Born in New York, Monsegur attended college and worked at technology jobs, displaying a rare combination of hacking talent, working-class sensibility and political conviction. He said he first hacked for a cause more than a decade ago when he interfered with communications during controversial U.S. Navy bombing exercises in Vieques, Puerto Rico.
According to a posting on an online chat room in September that appears to include "Sabu," he was asked what advice he would give new hackers.
"Stick to yourselves," replied "Sabu." "If you are in a crew - keep your opsec up 24/7. Friends will try to take you down if they have to."
As a leader of Lulz Security (LulzSec), Monsegur took responsibility for attacks on the websites of eBay's PayPal, MasterCard Inc and Visa Inc between December 2010 and June 2011, according to court papers.
He is free on a $50,000 bond. One of the charges carries a possible maximum prison term of 30 years.
Representatives of the companies, which had been targeted because they refused to process donations to WikiLeaks, declined to comment on the arrests
A MILLION VICTIMS
Monsegur also identified himself as a member of hacking group "Internet Feds" while Hammond said he was a member of another Anonymous affiliate, "AntiSec," officials said.
A criminal complaint quotes one of Hammond's postings as saying, "We call upon all allied battleships, all armies from darkness, to use and abuse these password lists and credit card information to wreak unholy havoc upon systems and personal email accounts of these rich and powerful oppressors."
Lawyers for Monsegur and Hammond did not immediately return calls seeking comment on the charges.
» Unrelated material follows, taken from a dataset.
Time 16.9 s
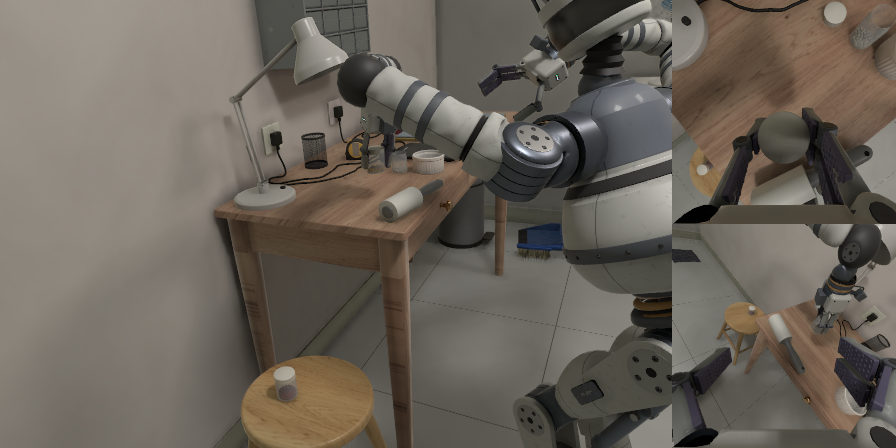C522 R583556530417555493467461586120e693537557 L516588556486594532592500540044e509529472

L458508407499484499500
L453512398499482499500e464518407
U.S. authorities said the cyber attacks had affected more than 1 million people and the computer systems of foreign governments, such as Algeria, Yemen and Zimbabwe.
Authorities said Monsegur and three of the charged men raided personal information about 70,000 potential contestants on Fox Television show "X-Factor."
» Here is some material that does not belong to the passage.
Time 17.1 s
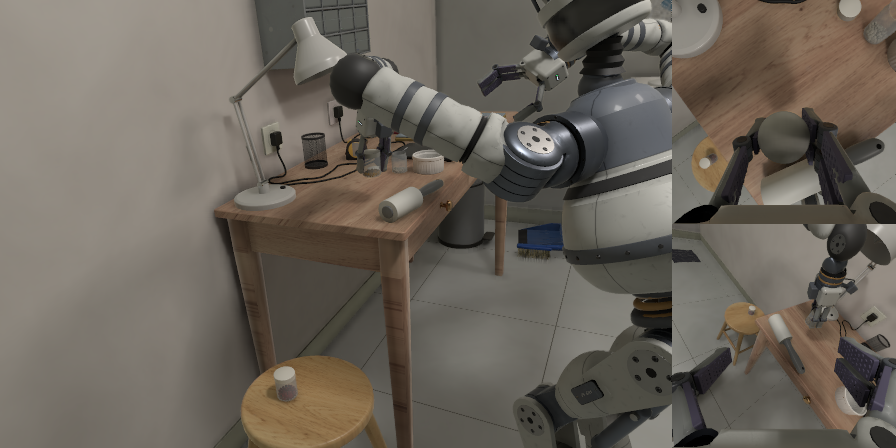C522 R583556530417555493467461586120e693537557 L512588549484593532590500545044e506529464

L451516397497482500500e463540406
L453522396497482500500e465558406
In another example of the hacking, officials said defendants and others broke into computer servers of HBGary company in California and Colorado, including about 60,000 emails and posted them on a file-sharing website.
In a May 2011 hack on Sony Pictures, some of the defendants stole confidential information of about 100,000 users of the Sony Pictures website, including passwords, email addresses, home addresses and dates of birth.
"I personally participated in cyber attacks on the systems of HBGary and Fox, resulting in a loss of more than $5,000, and I knew my conduct was illegal," Monsegur confessed in August at his plea proceeding.
Last summer, as part of a coordinated law enforcement raid on the group, British police arrested Jake Davis, another suspected member of LulzSec who went by the nickname "Topiary."
One of the cases announced on Tuesday was against Davis, a teenager accused of computer attacks on Sony, UK crime and health authorities, and Rupert Murdoch's UK newspaper arm News International, a unit of News Corp.
Davis is believed to have controlled the main Twitter account of Lulz Security, which the group used to publish data obtained by hacking into corporate and government networks.
LulzSec has more than 350,000 followers on Twitter.
Last month, Anonymous published a recording of a confidential call on January 17 between the FBI and London detectives in which the agents discussed action against hackers. One of the six arrested on Tuesday was Donncha O'Cearrbhail, 19, of Ireland, who was charged over the telephone intercept.